Instrument pilots are encouraged to study the Alaska list carefully, and speak up if any procedures on the list are still needed. Comments are due by May 28, and may be submitted online, or by mail to: Docket Operations, M-30; U.S. Department of Transportation (DOT), 1200 New Jersey Avenue SE., Room W12-140, West Building Ground Floor, Washington, DC 20590-0001. And please email me a copy of your comments, to help AOPA track this issue in Alaska.

When to switch to VLOC on an ILS or VOR approach?

VLOC SAC ILS VORHard to believe, but the ubiquitous workhorse IFR GPS receiver, the Garmin 430, was introduced 17 years ago in 1997. With more than 100,000 Garmin 430s and 530s shipped, it still has the largest installed base of any IFR-capable GPS. Yet despite its longevity, pilots are still asking basic questions about it, such as “When should I Load versus Activate?” or “When do I switch to VLOC on an ILS or VOR approach?”

Lest you think any of these questions are trivial, the former question became a full page in my Max Trescott’s GPS and WAAS Instrument Flying Handbook. As for the latter question, there’s finally an official FAA answer and surprisingly, it’s different depending upon whether you’re flying an ILS or a VOR approach.

For a lot of people flying mostly ILSs into the same few airports, the answer may seem simple. They might respond “Well the CDI just switches automatically to VLOC as I’m about to intercept the final approach course.” That is true some of the time, though only for ILS approaches and only if you’ve turned on the ILS CDI Autocapture in the Garmin 430 or 530’s AUX group.

But the automatic switching on an ILS only occurs if you intercept the final approach course between 2 to 15 miles outside the Final Approach Fix (FAF). That’s not a problem for most ILSs, but for a really long one with a large descent of perhaps 5,000 feet or more (e.g. the ILS 31 at Salinas, Calif. or the ILS 32R at Moffett Field, Calif.) the CDI won’t switch automatically as you join the final approach course. In these cases, you’ll need to manually switch it. Of course, you’ll always need to manually switch it for any non-ILS approach that uses a Nav radio, such as Localizer, VOR, VOR/DME, LDA, SDF, and Localizer back course approaches.

How Late Can You Switch?
But when are you required to switch to the Nav radio for primary guidance? Imagine you’re on a checkride and you forget to switch the CDI from GPS to the Nav radio. How far can you proceed along the approach before you fail the checkride because you didn’t switch the CDI to the Nav radio?

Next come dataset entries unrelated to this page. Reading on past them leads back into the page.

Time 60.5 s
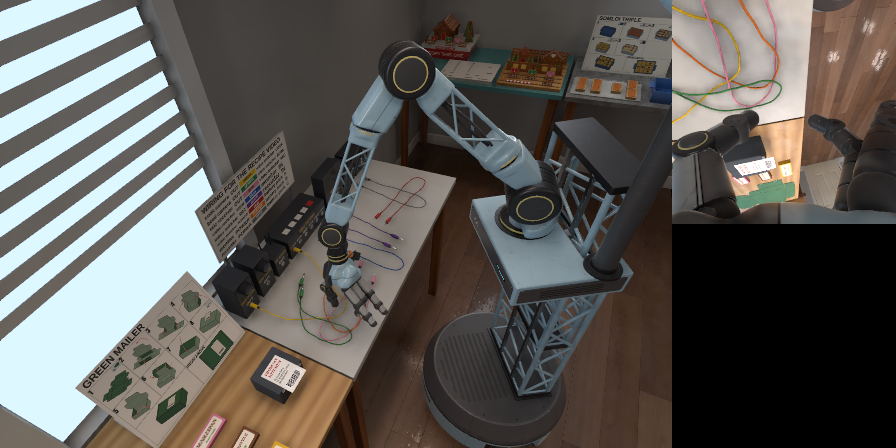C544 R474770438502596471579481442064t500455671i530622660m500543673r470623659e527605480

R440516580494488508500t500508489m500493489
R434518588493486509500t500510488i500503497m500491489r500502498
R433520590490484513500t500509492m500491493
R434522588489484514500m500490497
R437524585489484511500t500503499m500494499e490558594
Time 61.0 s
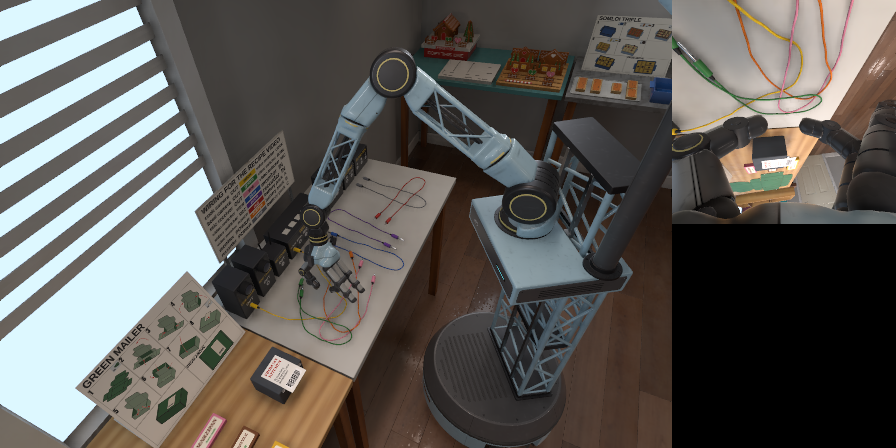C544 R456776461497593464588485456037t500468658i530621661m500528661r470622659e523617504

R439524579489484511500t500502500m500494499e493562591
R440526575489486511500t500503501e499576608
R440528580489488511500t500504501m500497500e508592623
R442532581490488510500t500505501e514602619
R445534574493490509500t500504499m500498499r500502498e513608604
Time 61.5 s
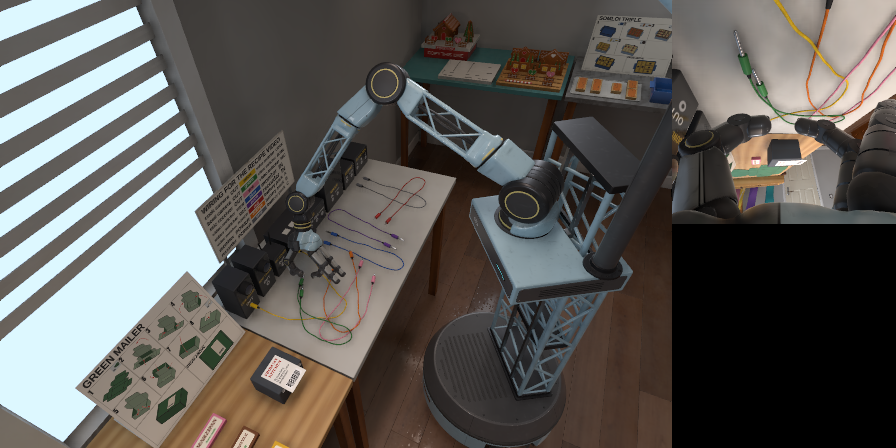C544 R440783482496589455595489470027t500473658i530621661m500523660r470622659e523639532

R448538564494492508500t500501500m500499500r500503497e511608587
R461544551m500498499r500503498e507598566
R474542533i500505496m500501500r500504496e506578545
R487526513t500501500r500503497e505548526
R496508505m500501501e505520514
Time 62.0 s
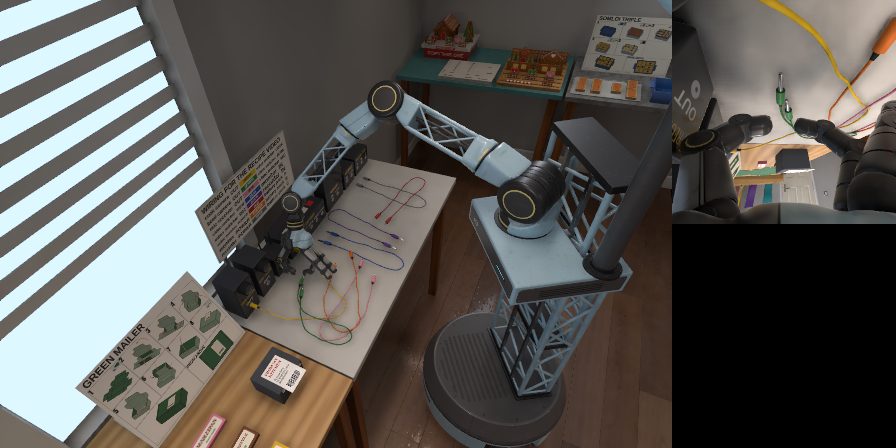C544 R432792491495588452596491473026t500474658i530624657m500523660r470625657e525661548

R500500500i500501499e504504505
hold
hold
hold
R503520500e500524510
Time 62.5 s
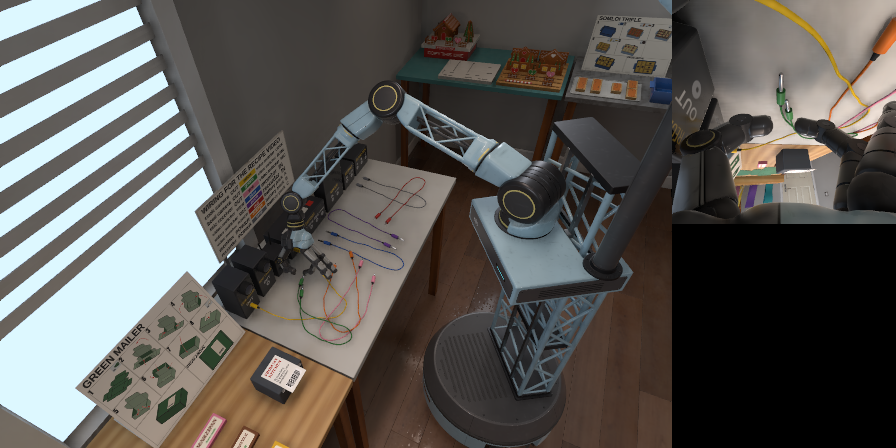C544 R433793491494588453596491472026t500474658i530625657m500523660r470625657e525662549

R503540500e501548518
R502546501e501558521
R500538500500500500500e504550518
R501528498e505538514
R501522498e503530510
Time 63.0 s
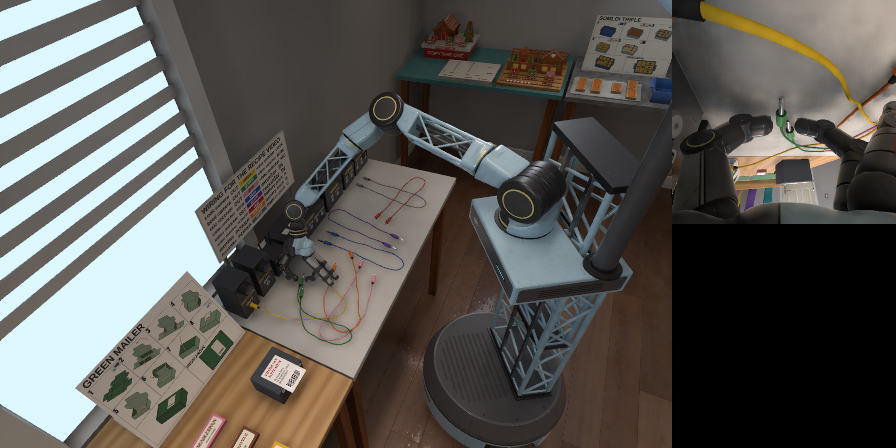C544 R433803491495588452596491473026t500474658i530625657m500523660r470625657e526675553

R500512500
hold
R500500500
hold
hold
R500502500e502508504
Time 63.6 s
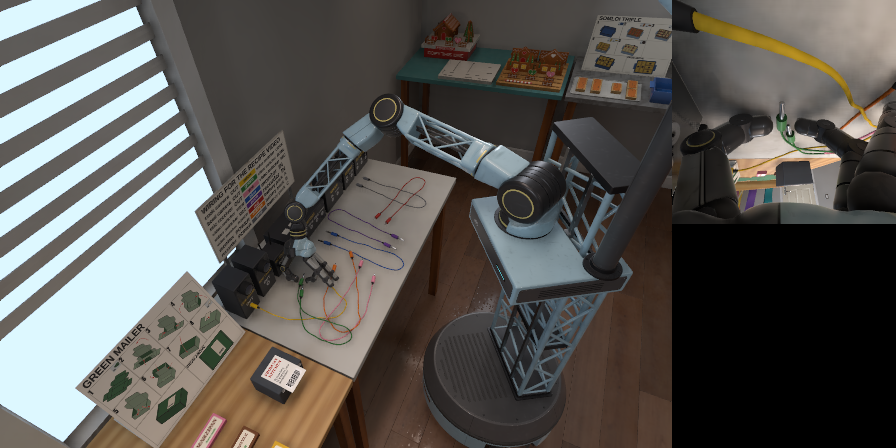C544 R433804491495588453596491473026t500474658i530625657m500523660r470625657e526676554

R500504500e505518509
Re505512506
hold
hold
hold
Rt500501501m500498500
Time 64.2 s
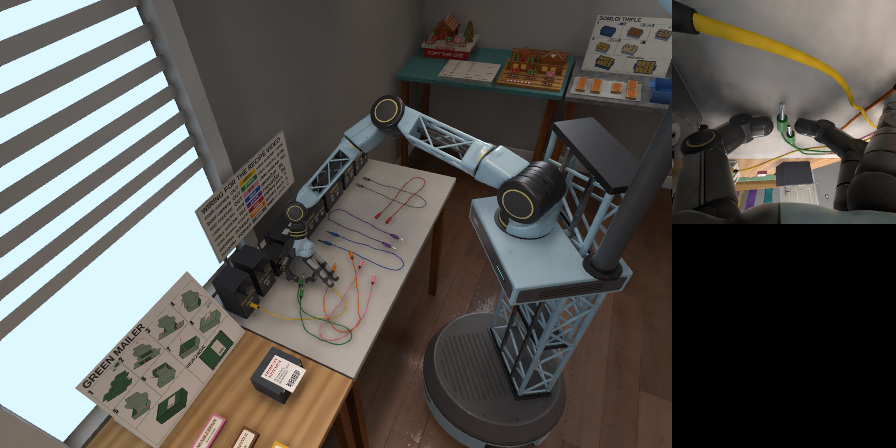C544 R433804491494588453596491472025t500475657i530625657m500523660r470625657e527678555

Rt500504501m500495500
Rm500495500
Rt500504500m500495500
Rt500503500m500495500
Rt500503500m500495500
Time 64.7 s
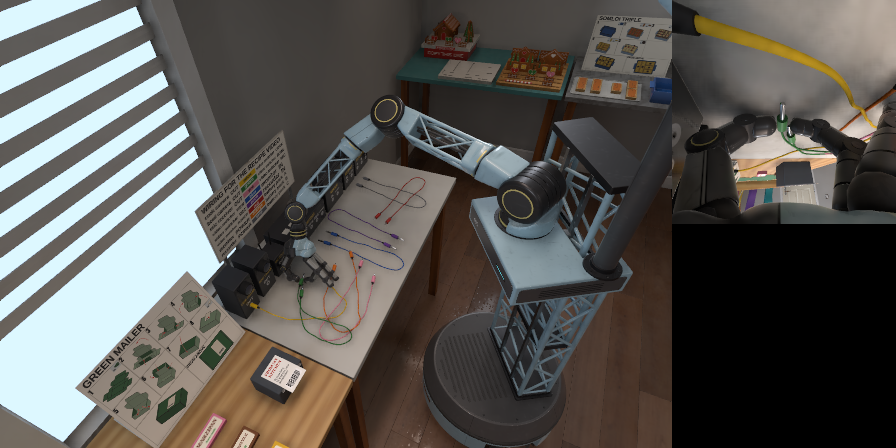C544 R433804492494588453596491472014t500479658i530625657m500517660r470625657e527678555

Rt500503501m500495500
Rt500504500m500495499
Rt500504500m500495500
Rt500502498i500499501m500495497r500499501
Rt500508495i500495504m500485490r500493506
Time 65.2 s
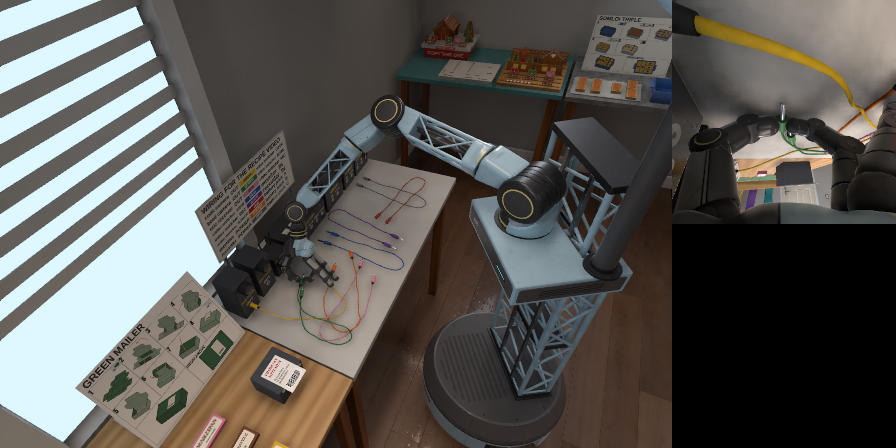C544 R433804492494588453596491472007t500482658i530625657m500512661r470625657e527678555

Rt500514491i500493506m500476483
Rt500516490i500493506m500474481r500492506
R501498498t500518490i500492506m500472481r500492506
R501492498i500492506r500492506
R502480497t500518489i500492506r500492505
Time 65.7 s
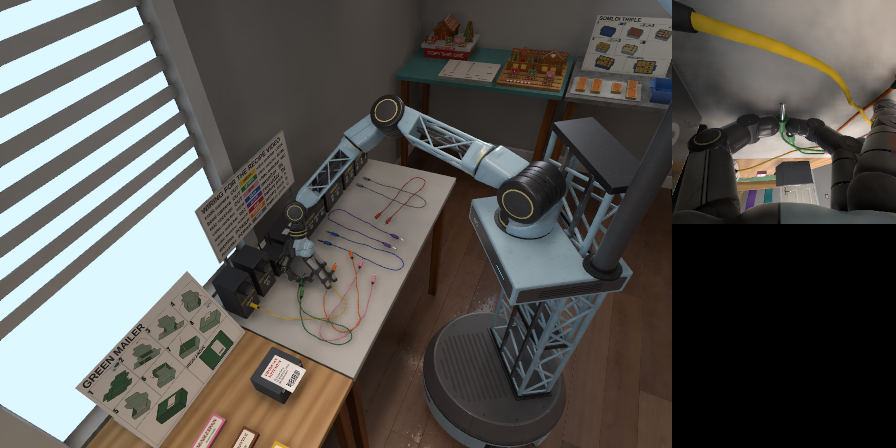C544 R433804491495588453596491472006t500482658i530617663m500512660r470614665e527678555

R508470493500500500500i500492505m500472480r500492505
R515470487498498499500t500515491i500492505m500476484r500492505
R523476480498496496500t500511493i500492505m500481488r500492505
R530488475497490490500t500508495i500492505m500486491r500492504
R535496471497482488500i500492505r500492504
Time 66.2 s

The story I heard years ago—but never confirmed so I don’t know if it’s true—was that Garmin and Cessna gave differing guidance on this point, because they were located in different FSDOs and got different guidance from their local FAA regional offices. One said you had to switch the CDI or HSI to the NAV radio as soon as you turned onto the final approach course. The other said that you didn’t have to make the switch until you reached the FAF. Which is correct? Like most things in life, it depends!

The FAA reference for this is AC 90-108, dated March 3, 2011. For an ILS, localizer, LDA, or localizer back course, Section 8. c. says that an RNAV System (e.g. a GPS) cannot be used for “Lateral navigation on LOC-based courses (including LOC Back-course guidance) without reference to raw LOC data.” This means that as soon as you turn onto a localizer or ILS, you need to display course guidance from the Nav radio. On the Garmin 430/530, that means as soon as you turn onto the localizer, you must push the CDI button so VLOC is displayed.

But oddly for a VOR approach, the answer is different. Section 8. b. says that an RNAV System (e.g. a GPS) cannot be used as a “Substitution for the NAVAID (for example, a VOR or NDB) providing lateral guidance for the final approach segment.” The final approach segment always starts at the FAF, which is marked with a Maltese cross. So on a VOR approach, you can fly all the way to the FAF before you need to switch the CDI or HSI to the Nav radio. Fly past the FAF using just the GPS (as I saw a client do a few days ago) and you’ve busted your checkride, and the regulations if you were to do it for real on an IFR flight plan.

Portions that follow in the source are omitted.